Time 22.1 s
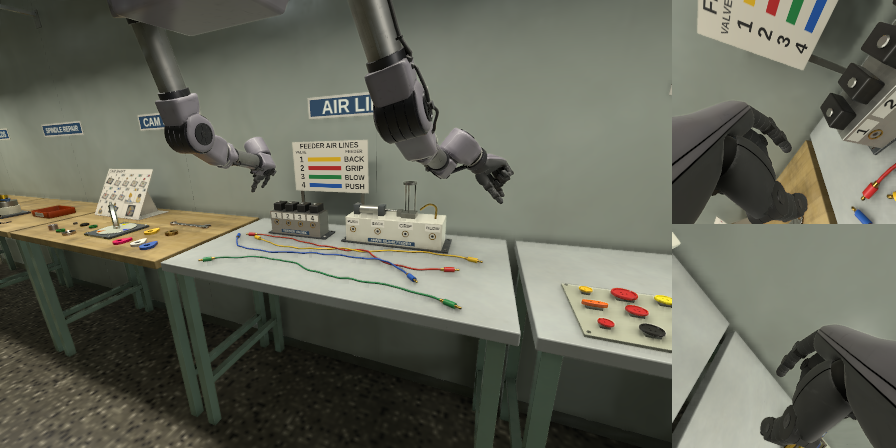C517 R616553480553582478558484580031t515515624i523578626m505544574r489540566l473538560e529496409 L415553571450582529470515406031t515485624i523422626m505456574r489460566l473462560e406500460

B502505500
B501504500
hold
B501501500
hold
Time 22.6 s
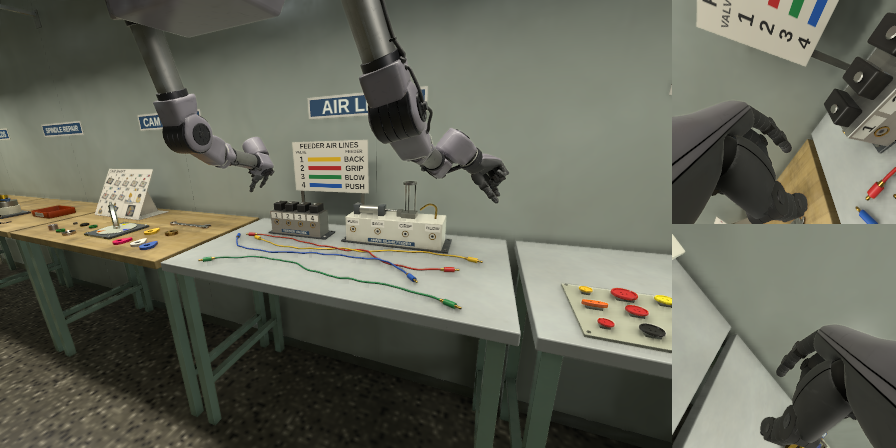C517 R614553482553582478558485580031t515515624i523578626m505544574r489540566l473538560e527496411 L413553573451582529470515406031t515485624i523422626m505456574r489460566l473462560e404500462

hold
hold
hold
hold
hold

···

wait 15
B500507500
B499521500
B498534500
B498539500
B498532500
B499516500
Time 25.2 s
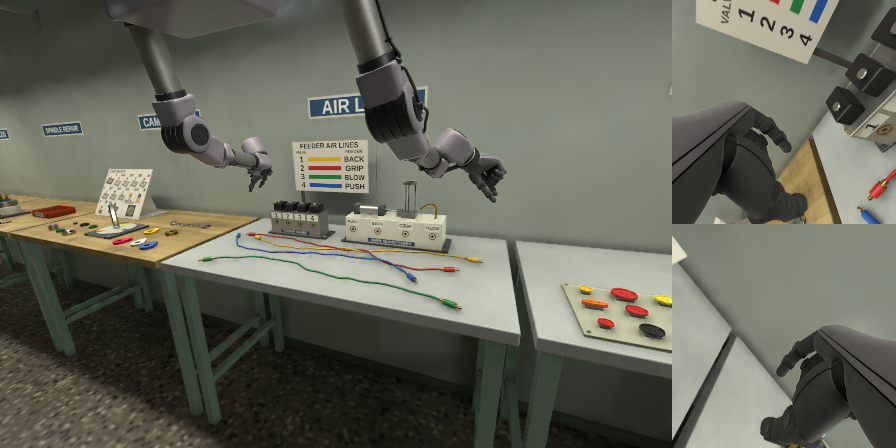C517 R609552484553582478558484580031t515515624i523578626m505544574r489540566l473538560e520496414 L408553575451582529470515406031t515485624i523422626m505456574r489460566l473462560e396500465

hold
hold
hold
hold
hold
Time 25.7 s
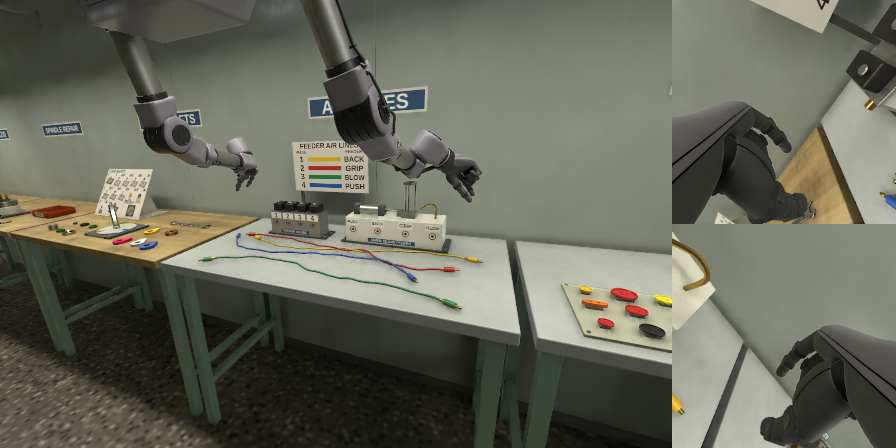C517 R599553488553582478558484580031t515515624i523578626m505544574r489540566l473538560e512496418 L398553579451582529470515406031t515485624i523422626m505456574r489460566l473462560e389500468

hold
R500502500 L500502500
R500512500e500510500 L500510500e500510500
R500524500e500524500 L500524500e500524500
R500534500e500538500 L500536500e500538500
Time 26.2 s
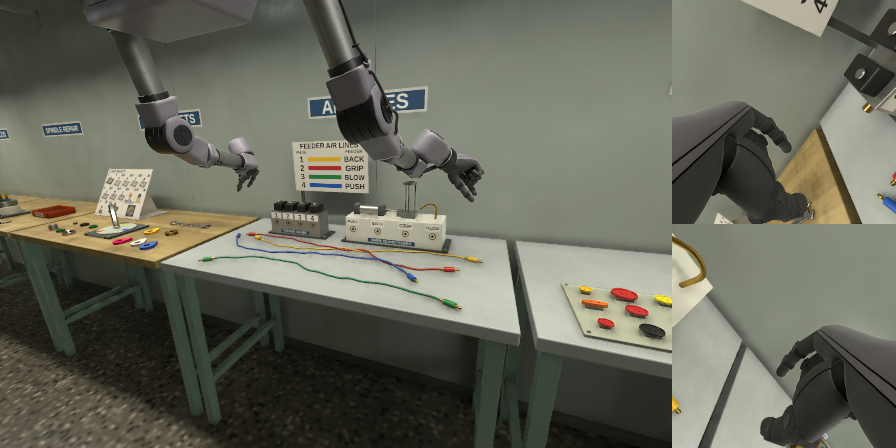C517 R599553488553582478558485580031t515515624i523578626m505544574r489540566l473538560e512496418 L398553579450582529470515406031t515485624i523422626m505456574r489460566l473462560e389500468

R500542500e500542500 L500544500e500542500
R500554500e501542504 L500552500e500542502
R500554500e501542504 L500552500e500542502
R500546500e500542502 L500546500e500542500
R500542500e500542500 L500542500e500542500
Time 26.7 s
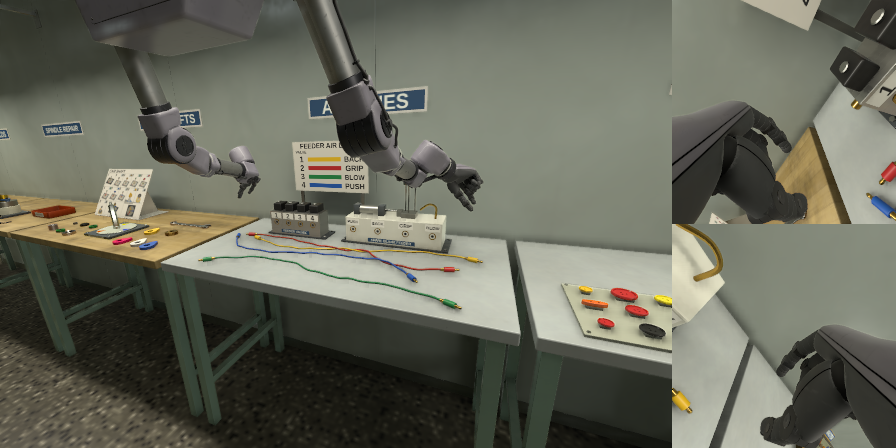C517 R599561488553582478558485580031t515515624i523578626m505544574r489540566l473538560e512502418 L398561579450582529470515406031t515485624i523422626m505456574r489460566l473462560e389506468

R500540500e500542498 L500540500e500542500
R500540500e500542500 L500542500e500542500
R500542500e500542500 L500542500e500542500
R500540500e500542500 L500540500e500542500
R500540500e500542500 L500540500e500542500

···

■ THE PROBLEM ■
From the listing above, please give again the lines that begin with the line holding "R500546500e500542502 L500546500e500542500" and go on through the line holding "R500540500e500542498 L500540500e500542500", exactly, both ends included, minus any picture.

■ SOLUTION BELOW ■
R500546500e500542502 L500546500e500542500
R500542500e500542500 L500542500e500542500
Time 26.7 s
C517 R599561488553582478558485580031t515515624i523578626m505544574r489540566l473538560e512502418 L398561579450582529470515406031t515485624i523422626m505456574r489460566l473462560e389506468

R500540500e500542498 L500540500e500542500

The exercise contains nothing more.